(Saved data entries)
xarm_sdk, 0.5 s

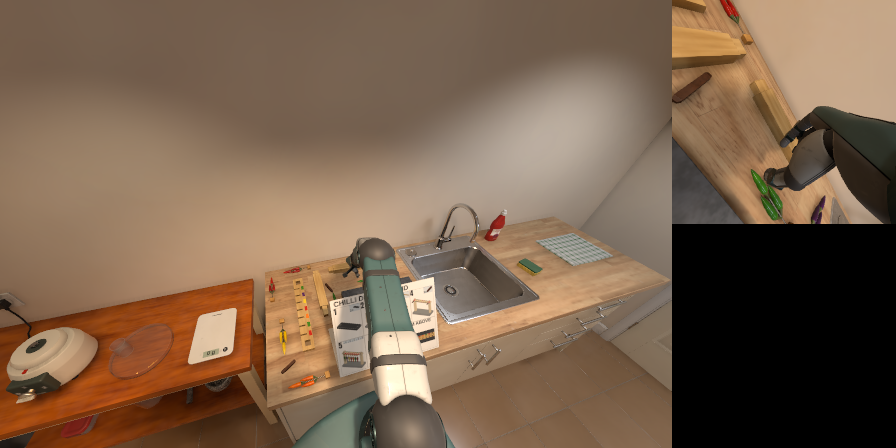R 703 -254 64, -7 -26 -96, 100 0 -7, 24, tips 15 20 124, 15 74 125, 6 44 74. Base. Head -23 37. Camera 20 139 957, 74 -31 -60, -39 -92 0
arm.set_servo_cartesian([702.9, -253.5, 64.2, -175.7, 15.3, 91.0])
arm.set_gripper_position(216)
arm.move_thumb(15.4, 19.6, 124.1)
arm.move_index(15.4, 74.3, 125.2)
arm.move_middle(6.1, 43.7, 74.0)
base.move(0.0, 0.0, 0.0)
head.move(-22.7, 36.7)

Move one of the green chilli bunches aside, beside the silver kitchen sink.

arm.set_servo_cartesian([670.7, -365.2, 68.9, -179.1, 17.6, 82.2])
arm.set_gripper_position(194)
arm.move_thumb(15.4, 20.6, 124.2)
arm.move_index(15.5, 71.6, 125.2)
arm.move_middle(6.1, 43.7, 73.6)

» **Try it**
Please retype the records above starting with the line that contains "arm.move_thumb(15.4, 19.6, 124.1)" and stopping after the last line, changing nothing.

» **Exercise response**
arm.move_thumb(15.4, 19.6, 124.1)
arm.move_index(15.4, 74.3, 125.2)
arm.move_middle(6.1, 43.7, 74.0)
base.move(0.0, 0.0, 0.0)
head.move(-22.7, 36.7)

Move one of the green chilli bunches aside, beside the silver kitchen sink.

arm.set_servo_cartesian([670.7, -365.2, 68.9, -179.1, 17.6, 82.2])
arm.set_gripper_position(194)
arm.move_thumb(15.4, 20.6, 124.2)
arm.move_index(15.5, 71.6, 125.2)
arm.move_middle(6.1, 43.7, 73.6)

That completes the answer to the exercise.